Each day, Steven Halpern's TheStockAdvisors.com features the latest investment ideas and market commentary from the financial newsletter community.
Posted Mar 2nd 2007 11:45AM by Steven Halpern (RSS feed)
Filed under: India, China, Russia, Newsletters, ,
With gold turning down from its recent highs, some have questioned whether the 6-year bull market in metals may be ending. According to Mary Anne and Pamela Aden, the evidence points to the opposite conclusion. Indeed, they note, "Gold and silver have everything going for them and their rises have a lot further to go."
Here, the resource experts and co-editors of The Aden Forecast explain the six key factors they see that are pointing to higher metals prices.

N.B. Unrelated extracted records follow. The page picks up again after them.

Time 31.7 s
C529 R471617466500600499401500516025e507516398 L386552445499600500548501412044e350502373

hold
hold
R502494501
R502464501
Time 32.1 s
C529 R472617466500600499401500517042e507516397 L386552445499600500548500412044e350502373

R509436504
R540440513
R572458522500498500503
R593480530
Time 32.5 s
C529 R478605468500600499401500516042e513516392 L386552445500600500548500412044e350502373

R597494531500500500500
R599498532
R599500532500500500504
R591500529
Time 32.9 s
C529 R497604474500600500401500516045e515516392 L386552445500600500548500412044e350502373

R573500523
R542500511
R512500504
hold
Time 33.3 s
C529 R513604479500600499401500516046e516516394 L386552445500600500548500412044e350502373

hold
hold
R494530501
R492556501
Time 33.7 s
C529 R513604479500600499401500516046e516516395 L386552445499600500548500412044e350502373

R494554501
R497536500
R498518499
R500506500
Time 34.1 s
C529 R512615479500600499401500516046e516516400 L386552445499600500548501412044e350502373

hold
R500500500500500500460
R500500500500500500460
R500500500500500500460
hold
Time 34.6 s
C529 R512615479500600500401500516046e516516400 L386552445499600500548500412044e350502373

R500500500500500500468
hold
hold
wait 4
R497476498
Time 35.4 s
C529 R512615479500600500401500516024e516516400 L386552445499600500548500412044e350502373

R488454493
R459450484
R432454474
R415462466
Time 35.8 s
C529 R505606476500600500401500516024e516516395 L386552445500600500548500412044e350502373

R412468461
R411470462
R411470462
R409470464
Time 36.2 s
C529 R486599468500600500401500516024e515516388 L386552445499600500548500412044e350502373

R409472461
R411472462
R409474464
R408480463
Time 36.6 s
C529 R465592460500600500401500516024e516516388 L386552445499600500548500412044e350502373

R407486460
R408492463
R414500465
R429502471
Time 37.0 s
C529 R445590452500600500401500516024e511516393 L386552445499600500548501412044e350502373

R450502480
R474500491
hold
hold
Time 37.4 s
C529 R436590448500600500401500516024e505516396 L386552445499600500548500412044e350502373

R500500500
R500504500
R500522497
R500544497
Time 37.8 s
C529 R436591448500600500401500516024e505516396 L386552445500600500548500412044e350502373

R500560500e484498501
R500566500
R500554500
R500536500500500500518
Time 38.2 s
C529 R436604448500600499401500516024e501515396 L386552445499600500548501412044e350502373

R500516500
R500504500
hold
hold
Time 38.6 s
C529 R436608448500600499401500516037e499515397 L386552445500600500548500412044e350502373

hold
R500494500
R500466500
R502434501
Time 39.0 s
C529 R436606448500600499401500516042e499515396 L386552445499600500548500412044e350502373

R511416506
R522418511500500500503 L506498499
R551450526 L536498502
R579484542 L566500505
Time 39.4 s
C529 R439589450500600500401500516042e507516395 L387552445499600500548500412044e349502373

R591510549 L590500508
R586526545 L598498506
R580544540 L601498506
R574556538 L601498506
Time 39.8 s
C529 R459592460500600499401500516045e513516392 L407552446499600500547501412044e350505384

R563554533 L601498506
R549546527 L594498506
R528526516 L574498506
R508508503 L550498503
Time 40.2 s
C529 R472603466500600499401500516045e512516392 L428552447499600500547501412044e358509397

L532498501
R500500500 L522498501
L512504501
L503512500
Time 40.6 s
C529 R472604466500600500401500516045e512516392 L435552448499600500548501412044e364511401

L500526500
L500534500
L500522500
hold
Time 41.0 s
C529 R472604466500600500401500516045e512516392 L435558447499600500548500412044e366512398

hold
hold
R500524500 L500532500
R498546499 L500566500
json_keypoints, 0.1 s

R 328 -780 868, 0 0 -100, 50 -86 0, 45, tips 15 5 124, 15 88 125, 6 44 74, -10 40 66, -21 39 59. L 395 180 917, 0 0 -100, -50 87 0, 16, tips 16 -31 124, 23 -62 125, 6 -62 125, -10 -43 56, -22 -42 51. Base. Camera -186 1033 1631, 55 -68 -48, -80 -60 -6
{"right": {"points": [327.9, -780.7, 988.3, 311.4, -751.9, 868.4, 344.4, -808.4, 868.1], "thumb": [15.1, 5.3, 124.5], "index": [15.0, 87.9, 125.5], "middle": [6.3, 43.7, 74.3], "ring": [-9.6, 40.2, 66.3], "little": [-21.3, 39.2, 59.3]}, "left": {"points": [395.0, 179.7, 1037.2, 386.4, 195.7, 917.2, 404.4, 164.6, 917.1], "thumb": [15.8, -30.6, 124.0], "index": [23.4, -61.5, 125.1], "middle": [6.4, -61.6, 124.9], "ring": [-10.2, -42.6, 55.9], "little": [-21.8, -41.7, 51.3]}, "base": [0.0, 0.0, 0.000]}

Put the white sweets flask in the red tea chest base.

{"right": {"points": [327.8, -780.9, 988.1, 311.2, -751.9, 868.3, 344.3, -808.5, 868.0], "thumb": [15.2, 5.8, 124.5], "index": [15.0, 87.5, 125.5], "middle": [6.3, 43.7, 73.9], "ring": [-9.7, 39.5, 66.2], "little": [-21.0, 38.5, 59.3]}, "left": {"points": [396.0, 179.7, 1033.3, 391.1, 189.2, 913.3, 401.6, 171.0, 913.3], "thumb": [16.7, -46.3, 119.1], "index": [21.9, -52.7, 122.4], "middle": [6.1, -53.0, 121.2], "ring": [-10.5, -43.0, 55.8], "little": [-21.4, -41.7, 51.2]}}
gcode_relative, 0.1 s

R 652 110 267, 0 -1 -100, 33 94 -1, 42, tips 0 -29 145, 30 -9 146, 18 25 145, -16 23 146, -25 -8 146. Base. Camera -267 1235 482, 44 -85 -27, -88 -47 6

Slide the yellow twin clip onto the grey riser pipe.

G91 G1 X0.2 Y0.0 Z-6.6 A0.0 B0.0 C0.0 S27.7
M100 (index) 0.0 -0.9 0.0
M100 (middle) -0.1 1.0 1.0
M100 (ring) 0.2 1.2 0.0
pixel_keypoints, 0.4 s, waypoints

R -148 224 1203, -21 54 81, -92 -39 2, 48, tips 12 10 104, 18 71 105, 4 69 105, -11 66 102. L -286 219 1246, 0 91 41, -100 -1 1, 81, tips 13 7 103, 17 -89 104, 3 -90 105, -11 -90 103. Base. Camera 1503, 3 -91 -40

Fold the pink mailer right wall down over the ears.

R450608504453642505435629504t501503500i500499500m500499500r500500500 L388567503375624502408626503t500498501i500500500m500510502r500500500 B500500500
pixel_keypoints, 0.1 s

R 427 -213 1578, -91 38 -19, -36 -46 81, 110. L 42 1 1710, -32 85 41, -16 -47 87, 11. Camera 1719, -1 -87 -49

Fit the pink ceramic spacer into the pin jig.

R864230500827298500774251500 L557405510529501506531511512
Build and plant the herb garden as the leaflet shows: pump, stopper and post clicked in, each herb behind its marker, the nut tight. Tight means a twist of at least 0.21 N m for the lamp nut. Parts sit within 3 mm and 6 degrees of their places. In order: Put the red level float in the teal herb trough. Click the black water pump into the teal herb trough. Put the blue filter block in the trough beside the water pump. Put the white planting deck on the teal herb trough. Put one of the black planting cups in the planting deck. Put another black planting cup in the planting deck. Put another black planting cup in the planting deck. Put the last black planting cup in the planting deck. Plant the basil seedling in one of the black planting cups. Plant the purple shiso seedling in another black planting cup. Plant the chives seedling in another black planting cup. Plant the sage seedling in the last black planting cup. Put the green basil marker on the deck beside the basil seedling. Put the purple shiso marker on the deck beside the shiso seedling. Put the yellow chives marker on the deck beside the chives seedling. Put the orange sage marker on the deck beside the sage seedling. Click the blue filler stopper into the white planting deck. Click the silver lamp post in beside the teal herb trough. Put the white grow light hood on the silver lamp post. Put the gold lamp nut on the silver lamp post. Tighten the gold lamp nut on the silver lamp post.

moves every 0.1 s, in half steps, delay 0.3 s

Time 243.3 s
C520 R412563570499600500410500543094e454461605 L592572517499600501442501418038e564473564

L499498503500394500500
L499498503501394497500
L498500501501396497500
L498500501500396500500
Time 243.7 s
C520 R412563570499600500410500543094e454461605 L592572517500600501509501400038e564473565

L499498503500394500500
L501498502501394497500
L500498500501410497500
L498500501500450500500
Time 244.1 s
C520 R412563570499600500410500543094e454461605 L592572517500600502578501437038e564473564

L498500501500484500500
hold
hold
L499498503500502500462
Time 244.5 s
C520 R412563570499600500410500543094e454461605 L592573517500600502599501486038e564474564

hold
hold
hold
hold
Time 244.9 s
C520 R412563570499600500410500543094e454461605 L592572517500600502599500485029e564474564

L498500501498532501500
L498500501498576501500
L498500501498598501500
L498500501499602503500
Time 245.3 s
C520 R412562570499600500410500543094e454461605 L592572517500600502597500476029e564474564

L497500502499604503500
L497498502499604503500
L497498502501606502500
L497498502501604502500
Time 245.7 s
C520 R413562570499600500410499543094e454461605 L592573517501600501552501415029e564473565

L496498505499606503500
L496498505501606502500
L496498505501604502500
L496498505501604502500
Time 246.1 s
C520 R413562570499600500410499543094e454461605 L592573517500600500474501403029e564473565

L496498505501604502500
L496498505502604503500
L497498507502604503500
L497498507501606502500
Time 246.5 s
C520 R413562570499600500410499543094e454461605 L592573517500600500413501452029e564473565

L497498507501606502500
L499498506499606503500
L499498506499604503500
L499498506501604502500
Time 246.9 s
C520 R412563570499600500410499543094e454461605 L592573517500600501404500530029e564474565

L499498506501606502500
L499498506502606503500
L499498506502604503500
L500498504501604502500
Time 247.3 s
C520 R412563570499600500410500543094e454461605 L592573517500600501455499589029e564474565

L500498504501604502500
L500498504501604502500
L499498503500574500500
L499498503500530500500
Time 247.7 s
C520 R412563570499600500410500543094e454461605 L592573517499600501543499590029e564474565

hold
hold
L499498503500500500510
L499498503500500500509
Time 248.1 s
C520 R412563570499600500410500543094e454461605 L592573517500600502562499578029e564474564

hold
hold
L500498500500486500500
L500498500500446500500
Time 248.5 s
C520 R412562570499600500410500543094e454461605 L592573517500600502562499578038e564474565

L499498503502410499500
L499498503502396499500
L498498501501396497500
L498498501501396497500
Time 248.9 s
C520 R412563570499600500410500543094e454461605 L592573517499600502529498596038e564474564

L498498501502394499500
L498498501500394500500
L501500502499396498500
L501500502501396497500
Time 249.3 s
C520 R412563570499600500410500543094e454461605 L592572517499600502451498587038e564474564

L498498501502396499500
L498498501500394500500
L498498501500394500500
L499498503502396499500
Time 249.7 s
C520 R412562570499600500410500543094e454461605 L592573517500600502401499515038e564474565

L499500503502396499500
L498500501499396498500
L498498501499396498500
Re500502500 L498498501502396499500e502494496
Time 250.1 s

The first two reasons are spending and money. They explain, "The world is swimming in money and that's the fuel that's been driving money assets and commodity prices up. But the magnitude of what's currently happening has never been seen before in world history."
The Adens points out that the U.S. is the world's largest debtor nation and "the government keeps spending money it doesn't have."
Since the government doesn't want to cut spending or raise taxes to reduce its debt, they note, "It simply produces money to cover its expenses, which is what governments throughout history have always done, and this amount is also huge."
In fact, in just over the past year, they observe, the amount of paper dollars that've been created is equal to half the value of all the gold that's ever been produced worldwide over the past 2,000 years, which is about $2 trillion. And it's not just the U.S. "Other countries are pumping out money like mad too. In Europe, for instance, money has been growing at the fastest rate in 17 years."